Teacher tip: "There are lots of typing games available so if your kid doesn't like one simply switch to a different one," says Ahmed. "Keep it fun, and kids will stick with it."
If your child is obsessed with Dance, Dance Revolution they'll just love Type, Type Revolution. Kids get to choose from 10 songs and then have to hit the correct letter before it gets to the top of the screen. "When introducing new skills, it's a great idea to connect it with something children already enjoy doing," says Lewis.
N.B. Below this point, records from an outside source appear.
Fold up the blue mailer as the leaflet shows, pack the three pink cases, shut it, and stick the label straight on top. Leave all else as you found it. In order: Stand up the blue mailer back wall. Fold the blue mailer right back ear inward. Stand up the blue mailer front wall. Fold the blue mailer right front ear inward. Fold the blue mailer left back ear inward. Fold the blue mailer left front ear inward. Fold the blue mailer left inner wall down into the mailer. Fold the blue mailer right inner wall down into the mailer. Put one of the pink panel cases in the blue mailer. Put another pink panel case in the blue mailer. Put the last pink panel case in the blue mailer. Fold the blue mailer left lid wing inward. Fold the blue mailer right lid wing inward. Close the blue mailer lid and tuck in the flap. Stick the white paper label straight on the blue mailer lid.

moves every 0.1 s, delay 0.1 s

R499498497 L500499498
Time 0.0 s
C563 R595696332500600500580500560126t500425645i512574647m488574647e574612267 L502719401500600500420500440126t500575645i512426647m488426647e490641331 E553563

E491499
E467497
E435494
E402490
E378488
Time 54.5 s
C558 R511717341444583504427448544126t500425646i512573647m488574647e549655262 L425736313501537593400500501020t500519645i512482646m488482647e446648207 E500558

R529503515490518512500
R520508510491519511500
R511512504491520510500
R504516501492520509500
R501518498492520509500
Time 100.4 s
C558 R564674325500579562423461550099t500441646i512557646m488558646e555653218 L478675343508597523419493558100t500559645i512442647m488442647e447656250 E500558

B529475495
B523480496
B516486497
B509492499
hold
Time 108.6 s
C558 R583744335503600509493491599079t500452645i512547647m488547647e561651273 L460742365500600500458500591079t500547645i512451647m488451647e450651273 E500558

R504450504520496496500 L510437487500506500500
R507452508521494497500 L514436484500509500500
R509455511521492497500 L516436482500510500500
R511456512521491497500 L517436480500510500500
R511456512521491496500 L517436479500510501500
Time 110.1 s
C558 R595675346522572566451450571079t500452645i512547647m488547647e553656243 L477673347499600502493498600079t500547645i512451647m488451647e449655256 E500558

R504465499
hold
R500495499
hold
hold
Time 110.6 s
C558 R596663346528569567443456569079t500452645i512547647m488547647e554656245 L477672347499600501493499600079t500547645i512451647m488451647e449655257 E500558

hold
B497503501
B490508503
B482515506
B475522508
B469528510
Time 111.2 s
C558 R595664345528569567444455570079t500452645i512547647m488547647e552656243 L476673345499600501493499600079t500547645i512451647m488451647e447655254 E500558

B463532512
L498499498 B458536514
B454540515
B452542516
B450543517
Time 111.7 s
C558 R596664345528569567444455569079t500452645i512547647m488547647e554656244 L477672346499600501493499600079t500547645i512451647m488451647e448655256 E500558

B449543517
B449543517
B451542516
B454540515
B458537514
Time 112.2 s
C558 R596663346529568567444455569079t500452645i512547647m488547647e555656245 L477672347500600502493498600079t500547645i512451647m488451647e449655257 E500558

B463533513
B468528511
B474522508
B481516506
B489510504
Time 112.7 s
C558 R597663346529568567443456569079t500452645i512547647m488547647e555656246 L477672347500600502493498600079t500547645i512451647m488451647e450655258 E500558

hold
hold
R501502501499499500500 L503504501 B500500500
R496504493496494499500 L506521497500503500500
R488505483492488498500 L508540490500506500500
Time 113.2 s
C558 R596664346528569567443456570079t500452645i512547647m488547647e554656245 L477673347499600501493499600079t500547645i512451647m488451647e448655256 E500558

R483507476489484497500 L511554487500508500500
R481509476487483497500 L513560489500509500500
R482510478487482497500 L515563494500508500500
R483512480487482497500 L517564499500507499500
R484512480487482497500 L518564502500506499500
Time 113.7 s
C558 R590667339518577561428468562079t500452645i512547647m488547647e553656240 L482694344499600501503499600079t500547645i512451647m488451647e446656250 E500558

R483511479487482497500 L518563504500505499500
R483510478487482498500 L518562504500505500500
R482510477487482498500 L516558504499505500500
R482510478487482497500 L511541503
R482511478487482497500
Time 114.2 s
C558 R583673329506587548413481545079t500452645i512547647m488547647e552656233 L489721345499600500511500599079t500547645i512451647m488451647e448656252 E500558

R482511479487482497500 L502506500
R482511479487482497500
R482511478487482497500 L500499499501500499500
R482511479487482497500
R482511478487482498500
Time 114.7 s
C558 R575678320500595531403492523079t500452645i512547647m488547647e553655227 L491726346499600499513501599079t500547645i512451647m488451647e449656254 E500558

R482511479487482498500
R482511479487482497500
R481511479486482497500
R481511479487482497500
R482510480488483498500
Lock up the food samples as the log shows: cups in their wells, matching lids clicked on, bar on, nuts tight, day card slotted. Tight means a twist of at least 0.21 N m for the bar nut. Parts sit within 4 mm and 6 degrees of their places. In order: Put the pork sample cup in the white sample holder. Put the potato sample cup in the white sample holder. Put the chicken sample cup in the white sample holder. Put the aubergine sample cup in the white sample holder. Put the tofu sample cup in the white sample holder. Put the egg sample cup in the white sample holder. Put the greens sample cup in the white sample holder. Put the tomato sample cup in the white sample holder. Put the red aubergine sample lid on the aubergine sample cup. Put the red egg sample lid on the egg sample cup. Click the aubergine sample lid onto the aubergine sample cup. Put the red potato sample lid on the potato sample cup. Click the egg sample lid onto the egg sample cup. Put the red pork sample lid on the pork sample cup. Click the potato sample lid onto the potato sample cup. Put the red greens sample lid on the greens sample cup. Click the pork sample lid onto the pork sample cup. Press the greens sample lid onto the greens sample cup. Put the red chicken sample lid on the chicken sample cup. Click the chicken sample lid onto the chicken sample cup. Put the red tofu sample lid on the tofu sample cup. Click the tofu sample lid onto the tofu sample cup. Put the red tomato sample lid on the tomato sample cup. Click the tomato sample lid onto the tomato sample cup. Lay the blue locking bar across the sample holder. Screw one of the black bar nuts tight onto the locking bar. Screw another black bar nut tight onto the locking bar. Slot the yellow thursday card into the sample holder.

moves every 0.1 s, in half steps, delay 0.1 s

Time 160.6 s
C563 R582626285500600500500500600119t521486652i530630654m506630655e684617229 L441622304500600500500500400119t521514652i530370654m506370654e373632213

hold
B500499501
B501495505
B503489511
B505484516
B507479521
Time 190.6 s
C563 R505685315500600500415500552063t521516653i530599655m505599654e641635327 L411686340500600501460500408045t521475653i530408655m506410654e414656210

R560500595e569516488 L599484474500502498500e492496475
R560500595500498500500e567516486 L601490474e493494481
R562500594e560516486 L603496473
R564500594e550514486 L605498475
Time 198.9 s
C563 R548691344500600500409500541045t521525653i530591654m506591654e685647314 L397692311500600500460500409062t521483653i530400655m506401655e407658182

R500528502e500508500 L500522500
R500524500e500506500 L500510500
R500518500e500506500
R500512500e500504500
When kids are feeling confident to locate all the letters and are old enough to read more complex sentences, this game lets them practice improving their speed at writing longer sentences. Typing Sentences for Speed also gives them interesting facts and stories to read and type rather than just collections of words. "I like this game because it's actually interesting to read," says Ellison. "Kids often get bored with typing the traditional 'lazy brown fox jumping over the dog' stuff."
When your big kid has the basics down and just needs to practice their speed, The Typing of the Ghosts Game is a winner. Kids have to type the word before the ghost gets them!
Teacher tip: Taylor says that older kids can struggle with typing skills especially if they have got into bad habits or their writing skills are far more advanced than their typing. "It can be frustrating for kids if it's easier for them to just write down their ideas rather than having to type them. But to get faster, they have to practice, so we need to make sure the practicing is fun," she says.
The Ratatype program is designed for adults but works well for older kids wanting to learn how to touch type. It includes tips on the correct posture and helps kids to improve their typing speed.